[XFS] write barrier support Issue all log sync operations as ordered

writes. In addition flush the disk cache on fsync if the sync cached operation didn't sync the log to disk (this requires some additional bookeping in the transaction and log code). If the device doesn't claim to support barriers, the filesystem has an extern log volume or the trial superblock write with barriers enabled failed we disable barriers and print a warning.
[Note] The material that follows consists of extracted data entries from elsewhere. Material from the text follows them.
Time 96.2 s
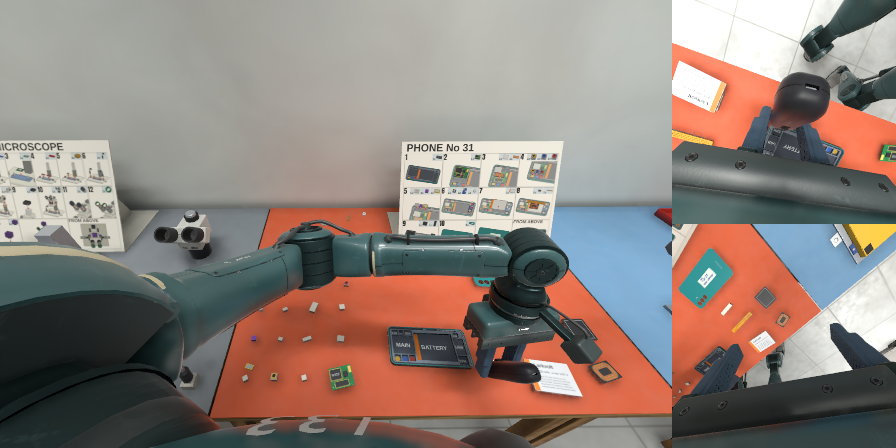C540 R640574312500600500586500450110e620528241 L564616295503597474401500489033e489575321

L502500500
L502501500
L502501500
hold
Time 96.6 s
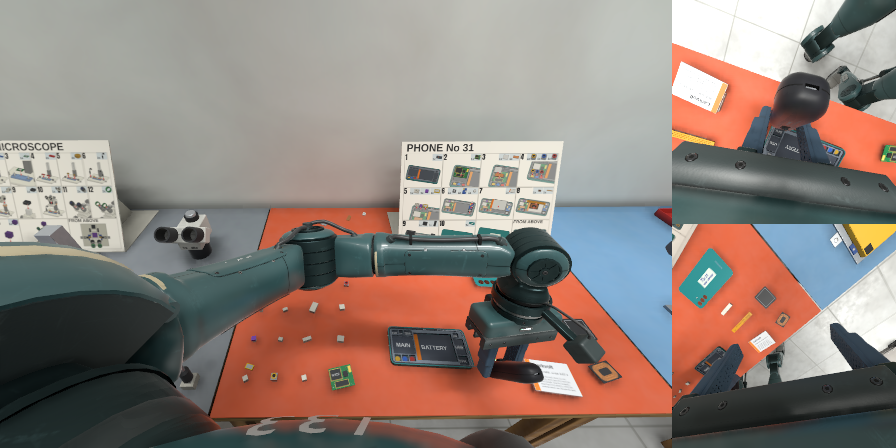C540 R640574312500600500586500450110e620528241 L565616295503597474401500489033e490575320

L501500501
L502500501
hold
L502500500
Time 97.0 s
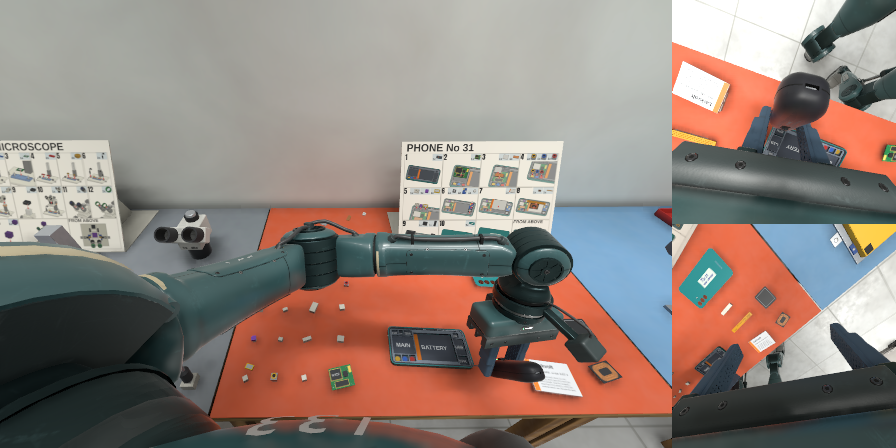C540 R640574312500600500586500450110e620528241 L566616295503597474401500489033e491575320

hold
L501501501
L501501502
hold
We should probably fail the mount completely, but that could lead to nasty boot failures for the root filesystem. Not enabled by default yet, needs more destructive testing first. SGI-PV: 912426 SGI-Modid: xfs-linux:xfs-kern:198723a Signed-off-by: Christoph Hellwig <hch@sgi.com> Signed-off-by: Nathan Scott <nathans@sgi.com>

[XFS] write barrier support Issue all log sync operations as ordered
writes. In addition flush the disk cache on fsync if the sync cached operation didn't sync the log to disk (this requires some additional bookeping in the transaction and log code). If the device doesn't claim to support barriers, the filesystem has an extern log volume or the trial superblock write with barriers enabled failed we disable barriers and print a warning. We should probably fail the mount completely, but that could lead to nasty boot failures for the root filesystem. Not enabled by default yet, needs more destructive testing first. SGI-PV: 912426 SGI-Modid: xfs-linux:xfs-kern:198723a Signed-off-by: Christoph Hellwig <hch@sgi.com> Signed-off-by: Nathan Scott <nathans@sgi.com>
f538d4da · Christoph Hellwig · Nathan Scott · 739cafd3 · f538d4da · f538d4da
Commit f538d4da authored Nov 02, 2005 by Christoph Hellwig Committed by Nathan Scott Nov 02, 2005
12 changed files
--- a/fs/xfs/linux-2.6/xfs_buf.c
+++ b/fs/xfs/linux-2.6/xfs_buf.c
@@ -1295,6 +1295,11 @@ _pagebuf_ioapply(
 		rw = (pb->pb_flags & PBF_READ) ? READ : WRITE;
 	}

+	if (pb->pb_flags & PBF_ORDERED) {
+		ASSERT(!(pb->pb_flags & PBF_READ));
+		rw = WRITE_BARRIER;
+	}
+
 	/* Special code path for reading a sub page size pagebuf in --
 	 * we populate up the whole page, and hence the other metadata
 	 * in the same page.  This optimization is only valid when the

--- a/fs/xfs/linux-2.6/xfs_buf.h
+++ b/fs/xfs/linux-2.6/xfs_buf.h
@@ -74,7 +74,7 @@ typedef enum page_buf_flags_e {		/* pb_flags values */
 	PBF_DELWRI = (1 << 6),  /* buffer has dirty pages                  */
 	PBF_STALE = (1 << 7),	/* buffer has been staled, do not find it  */
 	PBF_FS_MANAGED = (1 << 8),  /* filesystem controls freeing memory  */
-	PBF_FLUSH = (1 << 11),	    /* flush disk write cache		   */
+ 	PBF_ORDERED = (1 << 11),    /* use ordered writes		   */
 	PBF_READ_AHEAD = (1 << 12), /* asynchronous read-ahead		   */

 	/* flags used only as arguments to access routines */
@@ -383,9 +383,9 @@ extern void pagebuf_trace(
 #define XFS_BUF_UNASYNC(x)	 ((x)->pb_flags &= ~PBF_ASYNC)
 #define XFS_BUF_ISASYNC(x)	 ((x)->pb_flags & PBF_ASYNC)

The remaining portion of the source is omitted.